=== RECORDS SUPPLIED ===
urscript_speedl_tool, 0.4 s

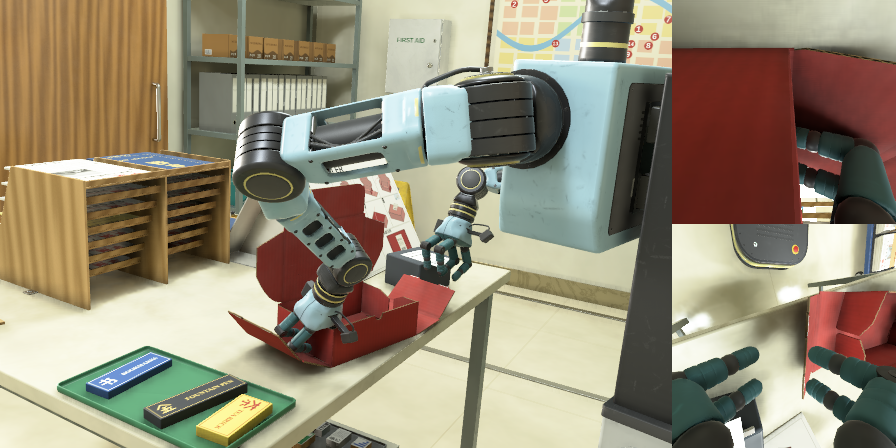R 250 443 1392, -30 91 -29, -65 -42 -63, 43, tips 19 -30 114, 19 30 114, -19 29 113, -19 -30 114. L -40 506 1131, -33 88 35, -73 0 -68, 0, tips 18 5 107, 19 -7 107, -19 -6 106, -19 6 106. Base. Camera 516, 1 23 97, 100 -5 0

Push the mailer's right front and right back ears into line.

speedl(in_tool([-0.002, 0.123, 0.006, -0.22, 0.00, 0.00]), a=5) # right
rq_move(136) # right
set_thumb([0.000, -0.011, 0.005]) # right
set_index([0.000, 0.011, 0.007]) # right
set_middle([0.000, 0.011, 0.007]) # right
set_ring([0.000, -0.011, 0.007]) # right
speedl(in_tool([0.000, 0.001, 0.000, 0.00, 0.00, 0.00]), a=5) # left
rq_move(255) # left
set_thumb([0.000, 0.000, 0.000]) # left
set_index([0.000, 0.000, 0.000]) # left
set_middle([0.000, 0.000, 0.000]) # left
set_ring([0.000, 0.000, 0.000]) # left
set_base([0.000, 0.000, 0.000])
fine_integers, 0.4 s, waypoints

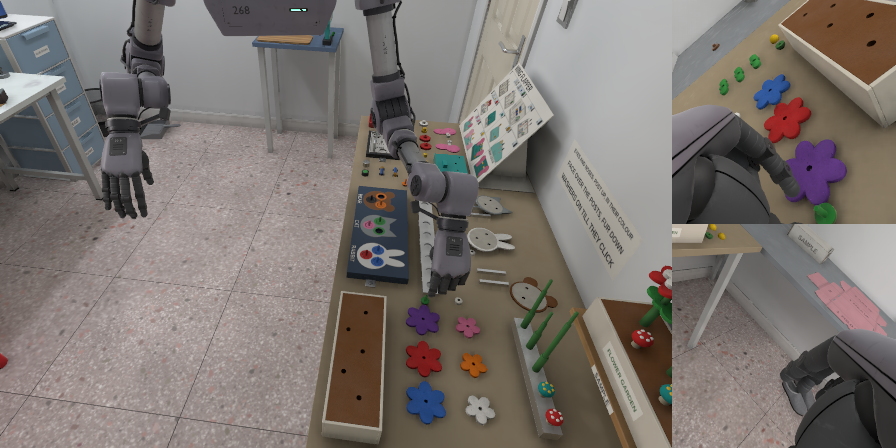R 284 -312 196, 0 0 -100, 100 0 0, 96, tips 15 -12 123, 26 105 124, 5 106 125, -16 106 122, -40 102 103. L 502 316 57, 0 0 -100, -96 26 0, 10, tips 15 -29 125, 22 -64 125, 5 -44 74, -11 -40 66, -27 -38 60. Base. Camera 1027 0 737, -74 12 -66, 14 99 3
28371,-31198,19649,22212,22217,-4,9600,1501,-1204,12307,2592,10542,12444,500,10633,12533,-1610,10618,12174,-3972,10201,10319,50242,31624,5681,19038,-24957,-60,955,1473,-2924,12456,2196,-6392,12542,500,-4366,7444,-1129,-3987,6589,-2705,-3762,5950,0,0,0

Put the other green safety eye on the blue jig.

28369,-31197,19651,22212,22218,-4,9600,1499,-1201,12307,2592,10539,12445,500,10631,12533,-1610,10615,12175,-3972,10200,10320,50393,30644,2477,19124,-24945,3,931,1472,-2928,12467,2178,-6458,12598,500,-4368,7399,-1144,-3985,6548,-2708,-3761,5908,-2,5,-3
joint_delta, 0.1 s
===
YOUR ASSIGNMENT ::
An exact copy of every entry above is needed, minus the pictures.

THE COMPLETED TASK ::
urscript_speedl_tool, 0.4 s

R 250 443 1392, -30 91 -29, -65 -42 -63, 43, tips 19 -30 114, 19 30 114, -19 29 113, -19 -30 114. L -40 506 1131, -33 88 35, -73 0 -68, 0, tips 18 5 107, 19 -7 107, -19 -6 106, -19 6 106. Base. Camera 516, 1 23 97, 100 -5 0

Push the mailer's right front and right back ears into line.

speedl(in_tool([-0.002, 0.123, 0.006, -0.22, 0.00, 0.00]), a=5) # right
rq_move(136) # right
set_thumb([0.000, -0.011, 0.005]) # right
set_index([0.000, 0.011, 0.007]) # right
set_middle([0.000, 0.011, 0.007]) # right
set_ring([0.000, -0.011, 0.007]) # right
speedl(in_tool([0.000, 0.001, 0.000, 0.00, 0.00, 0.00]), a=5) # left
rq_move(255) # left
set_thumb([0.000, 0.000, 0.000]) # left
set_index([0.000, 0.000, 0.000]) # left
set_middle([0.000, 0.000, 0.000]) # left
set_ring([0.000, 0.000, 0.000]) # left
set_base([0.000, 0.000, 0.000])
fine_integers, 0.4 s, waypoints

R 284 -312 196, 0 0 -100, 100 0 0, 96, tips 15 -12 123, 26 105 124, 5 106 125, -16 106 122, -40 102 103. L 502 316 57, 0 0 -100, -96 26 0, 10, tips 15 -29 125, 22 -64 125, 5 -44 74, -11 -40 66, -27 -38 60. Base. Camera 1027 0 737, -74 12 -66, 14 99 3
28371,-31198,19649,22212,22217,-4,9600,1501,-1204,12307,2592,10542,12444,500,10633,12533,-1610,10618,12174,-3972,10201,10319,50242,31624,5681,19038,-24957,-60,955,1473,-2924,12456,2196,-6392,12542,500,-4366,7444,-1129,-3987,6589,-2705,-3762,5950,0,0,0

Put the other green safety eye on the blue jig.

28369,-31197,19651,22212,22218,-4,9600,1499,-1201,12307,2592,10539,12445,500,10631,12533,-1610,10615,12175,-3972,10200,10320,50393,30644,2477,19124,-24945,3,931,1472,-2928,12467,2178,-6458,12598,500,-4368,7399,-1144,-3985,6548,-2708,-3761,5908,-2,5,-3
joint_delta, 0.1 s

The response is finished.